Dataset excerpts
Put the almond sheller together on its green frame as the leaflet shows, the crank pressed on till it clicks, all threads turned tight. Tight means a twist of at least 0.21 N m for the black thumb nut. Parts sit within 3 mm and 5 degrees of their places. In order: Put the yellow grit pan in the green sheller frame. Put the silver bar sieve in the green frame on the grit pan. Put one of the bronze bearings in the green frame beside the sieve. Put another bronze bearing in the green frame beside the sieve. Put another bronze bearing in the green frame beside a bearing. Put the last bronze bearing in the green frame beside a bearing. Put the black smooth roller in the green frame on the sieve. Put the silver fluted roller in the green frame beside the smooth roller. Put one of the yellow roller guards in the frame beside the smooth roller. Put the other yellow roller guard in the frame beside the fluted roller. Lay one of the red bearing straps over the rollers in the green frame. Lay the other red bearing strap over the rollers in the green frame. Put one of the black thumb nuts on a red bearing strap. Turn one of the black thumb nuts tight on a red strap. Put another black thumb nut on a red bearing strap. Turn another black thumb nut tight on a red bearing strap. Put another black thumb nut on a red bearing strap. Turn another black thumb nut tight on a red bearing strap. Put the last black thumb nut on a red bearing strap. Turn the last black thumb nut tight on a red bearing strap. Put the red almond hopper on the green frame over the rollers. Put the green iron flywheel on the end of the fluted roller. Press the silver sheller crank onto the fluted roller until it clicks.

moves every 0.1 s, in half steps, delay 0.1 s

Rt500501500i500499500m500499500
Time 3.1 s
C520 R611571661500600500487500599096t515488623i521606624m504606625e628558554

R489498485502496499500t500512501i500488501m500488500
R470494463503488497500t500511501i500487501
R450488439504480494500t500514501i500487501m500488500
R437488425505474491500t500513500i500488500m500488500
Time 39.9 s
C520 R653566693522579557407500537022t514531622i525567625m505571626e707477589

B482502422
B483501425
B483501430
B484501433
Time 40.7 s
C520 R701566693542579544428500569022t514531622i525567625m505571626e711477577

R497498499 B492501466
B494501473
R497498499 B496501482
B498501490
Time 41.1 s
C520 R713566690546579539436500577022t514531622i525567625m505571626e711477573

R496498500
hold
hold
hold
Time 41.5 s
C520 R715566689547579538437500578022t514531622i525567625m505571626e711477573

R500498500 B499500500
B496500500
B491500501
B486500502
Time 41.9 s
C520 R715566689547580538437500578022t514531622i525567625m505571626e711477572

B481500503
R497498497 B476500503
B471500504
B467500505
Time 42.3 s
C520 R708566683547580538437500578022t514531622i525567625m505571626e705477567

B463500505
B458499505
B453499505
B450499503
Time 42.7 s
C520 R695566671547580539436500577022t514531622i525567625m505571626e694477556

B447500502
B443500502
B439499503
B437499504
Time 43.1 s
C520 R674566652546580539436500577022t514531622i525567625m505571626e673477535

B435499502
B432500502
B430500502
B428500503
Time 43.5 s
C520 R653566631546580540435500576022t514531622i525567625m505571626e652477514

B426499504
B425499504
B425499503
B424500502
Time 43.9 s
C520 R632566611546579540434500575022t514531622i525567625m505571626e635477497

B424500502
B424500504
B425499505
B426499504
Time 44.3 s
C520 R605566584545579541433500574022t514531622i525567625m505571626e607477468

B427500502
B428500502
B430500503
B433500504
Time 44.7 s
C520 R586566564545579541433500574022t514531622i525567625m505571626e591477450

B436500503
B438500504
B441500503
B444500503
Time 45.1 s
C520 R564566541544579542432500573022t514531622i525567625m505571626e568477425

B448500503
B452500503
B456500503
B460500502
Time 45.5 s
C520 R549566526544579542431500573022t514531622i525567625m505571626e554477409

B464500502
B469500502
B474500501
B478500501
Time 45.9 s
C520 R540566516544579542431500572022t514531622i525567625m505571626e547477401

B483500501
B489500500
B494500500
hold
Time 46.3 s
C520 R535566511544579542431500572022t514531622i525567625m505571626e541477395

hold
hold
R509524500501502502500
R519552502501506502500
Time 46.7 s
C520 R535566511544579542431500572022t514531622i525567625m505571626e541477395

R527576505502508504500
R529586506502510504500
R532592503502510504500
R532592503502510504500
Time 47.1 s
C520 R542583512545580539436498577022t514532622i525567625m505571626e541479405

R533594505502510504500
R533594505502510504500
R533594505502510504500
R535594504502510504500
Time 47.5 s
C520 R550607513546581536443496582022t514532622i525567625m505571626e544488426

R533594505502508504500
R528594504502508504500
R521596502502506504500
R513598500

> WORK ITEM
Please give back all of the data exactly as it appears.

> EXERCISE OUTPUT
Put the almond sheller together on its green frame as the leaflet shows, the crank pressed on till it clicks, all threads turned tight. Tight means a twist of at least 0.21 N m for the black thumb nut. Parts sit within 3 mm and 5 degrees of their places. In order: Put the yellow grit pan in the green sheller frame. Put the silver bar sieve in the green frame on the grit pan. Put one of the bronze bearings in the green frame beside the sieve. Put another bronze bearing in the green frame beside the sieve. Put another bronze bearing in the green frame beside a bearing. Put the last bronze bearing in the green frame beside a bearing. Put the black smooth roller in the green frame on the sieve. Put the silver fluted roller in the green frame beside the smooth roller. Put one of the yellow roller guards in the frame beside the smooth roller. Put the other yellow roller guard in the frame beside the fluted roller. Lay one of the red bearing straps over the rollers in the green frame. Lay the other red bearing strap over the rollers in the green frame. Put one of the black thumb nuts on a red bearing strap. Turn one of the black thumb nuts tight on a red strap. Put another black thumb nut on a red bearing strap. Turn another black thumb nut tight on a red bearing strap. Put another black thumb nut on a red bearing strap. Turn another black thumb nut tight on a red bearing strap. Put the last black thumb nut on a red bearing strap. Turn the last black thumb nut tight on a red bearing strap. Put the red almond hopper on the green frame over the rollers. Put the green iron flywheel on the end of the fluted roller. Press the silver sheller crank onto the fluted roller until it clicks.

moves every 0.1 s, in half steps, delay 0.1 s

Rt500501500i500499500m500499500
Time 3.1 s
C520 R611571661500600500487500599096t515488623i521606624m504606625e628558554

R489498485502496499500t500512501i500488501m500488500
R470494463503488497500t500511501i500487501
R450488439504480494500t500514501i500487501m500488500
R437488425505474491500t500513500i500488500m500488500
Time 39.9 s
C520 R653566693522579557407500537022t514531622i525567625m505571626e707477589

B482502422
B483501425
B483501430
B484501433
Time 40.7 s
C520 R701566693542579544428500569022t514531622i525567625m505571626e711477577

R497498499 B492501466
B494501473
R497498499 B496501482
B498501490
Time 41.1 s
C520 R713566690546579539436500577022t514531622i525567625m505571626e711477573

R496498500
hold
hold
hold
Time 41.5 s
C520 R715566689547579538437500578022t514531622i525567625m505571626e711477573

R500498500 B499500500
B496500500
B491500501
B486500502
Time 41.9 s
C520 R715566689547580538437500578022t514531622i525567625m505571626e711477572

B481500503
R497498497 B476500503
B471500504
B467500505
Time 42.3 s
C520 R708566683547580538437500578022t514531622i525567625m505571626e705477567

B463500505
B458499505
B453499505
B450499503
Time 42.7 s
C520 R695566671547580539436500577022t514531622i525567625m505571626e694477556

B447500502
B443500502
B439499503
B437499504
Time 43.1 s
C520 R674566652546580539436500577022t514531622i525567625m505571626e673477535

B435499502
B432500502
B430500502
B428500503
Time 43.5 s
C520 R653566631546580540435500576022t514531622i525567625m505571626e652477514

B426499504
B425499504
B425499503
B424500502
Time 43.9 s
C520 R632566611546579540434500575022t514531622i525567625m505571626e635477497

B424500502
B424500504
B425499505
B426499504
Time 44.3 s
C520 R605566584545579541433500574022t514531622i525567625m505571626e607477468

B427500502
B428500502
B430500503
B433500504
Time 44.7 s
C520 R586566564545579541433500574022t514531622i525567625m505571626e591477450

B436500503
B438500504
B441500503
B444500503
Time 45.1 s
C520 R564566541544579542432500573022t514531622i525567625m505571626e568477425

B448500503
B452500503
B456500503
B460500502
Time 45.5 s
C520 R549566526544579542431500573022t514531622i525567625m505571626e554477409

B464500502
B469500502
B474500501
B478500501
Time 45.9 s
C520 R540566516544579542431500572022t514531622i525567625m505571626e547477401

B483500501
B489500500
B494500500
hold
Time 46.3 s
C520 R535566511544579542431500572022t514531622i525567625m505571626e541477395

hold
hold
R509524500501502502500
R519552502501506502500
Time 46.7 s
C520 R535566511544579542431500572022t514531622i525567625m505571626e541477395

R527576505502508504500
R529586506502510504500
R532592503502510504500
R532592503502510504500
Time 47.1 s
C520 R542583512545580539436498577022t514532622i525567625m505571626e541479405

R533594505502510504500
R533594505502510504500
R533594505502510504500
R535594504502510504500
Time 47.5 s
C520 R550607513546581536443496582022t514532622i525567625m505571626e544488426

R533594505502508504500
R528594504502508504500
R521596502502506504500
R513598500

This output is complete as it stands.